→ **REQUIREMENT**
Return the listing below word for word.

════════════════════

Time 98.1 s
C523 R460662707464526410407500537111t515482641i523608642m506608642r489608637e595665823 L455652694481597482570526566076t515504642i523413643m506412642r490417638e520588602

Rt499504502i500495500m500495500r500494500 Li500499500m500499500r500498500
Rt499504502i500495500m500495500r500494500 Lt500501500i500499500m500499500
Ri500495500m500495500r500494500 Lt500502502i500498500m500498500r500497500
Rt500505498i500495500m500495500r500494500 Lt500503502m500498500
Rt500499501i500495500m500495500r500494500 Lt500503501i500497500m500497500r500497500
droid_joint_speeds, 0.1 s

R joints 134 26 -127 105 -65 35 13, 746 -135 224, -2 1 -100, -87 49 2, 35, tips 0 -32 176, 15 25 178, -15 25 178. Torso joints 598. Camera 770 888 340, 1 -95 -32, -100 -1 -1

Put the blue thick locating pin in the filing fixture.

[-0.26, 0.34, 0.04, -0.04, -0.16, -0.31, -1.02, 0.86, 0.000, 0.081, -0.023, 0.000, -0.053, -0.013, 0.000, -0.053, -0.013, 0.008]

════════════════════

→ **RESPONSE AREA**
Time 98.1 s
C523 R460662707464526410407500537111t515482641i523608642m506608642r489608637e595665823 L455652694481597482570526566076t515504642i523413643m506412642r490417638e520588602

Rt499504502i500495500m500495500r500494500 Li500499500m500499500r500498500
Rt499504502i500495500m500495500r500494500 Lt500501500i500499500m500499500
Ri500495500m500495500r500494500 Lt500502502i500498500m500498500r500497500
Rt500505498i500495500m500495500r500494500 Lt500503502m500498500
Rt500499501i500495500m500495500r500494500 Lt500503501i500497500m500497500r500497500
droid_joint_speeds, 0.1 s

R joints 134 26 -127 105 -65 35 13, 746 -135 224, -2 1 -100, -87 49 2, 35, tips 0 -32 176, 15 25 178, -15 25 178. Torso joints 598. Camera 770 888 340, 1 -95 -32, -100 -1 -1

Put the blue thick locating pin in the filing fixture.

[-0.26, 0.34, 0.04, -0.04, -0.16, -0.31, -1.02, 0.86, 0.000, 0.081, -0.023, 0.000, -0.053, -0.013, 0.000, -0.053, -0.013, 0.008]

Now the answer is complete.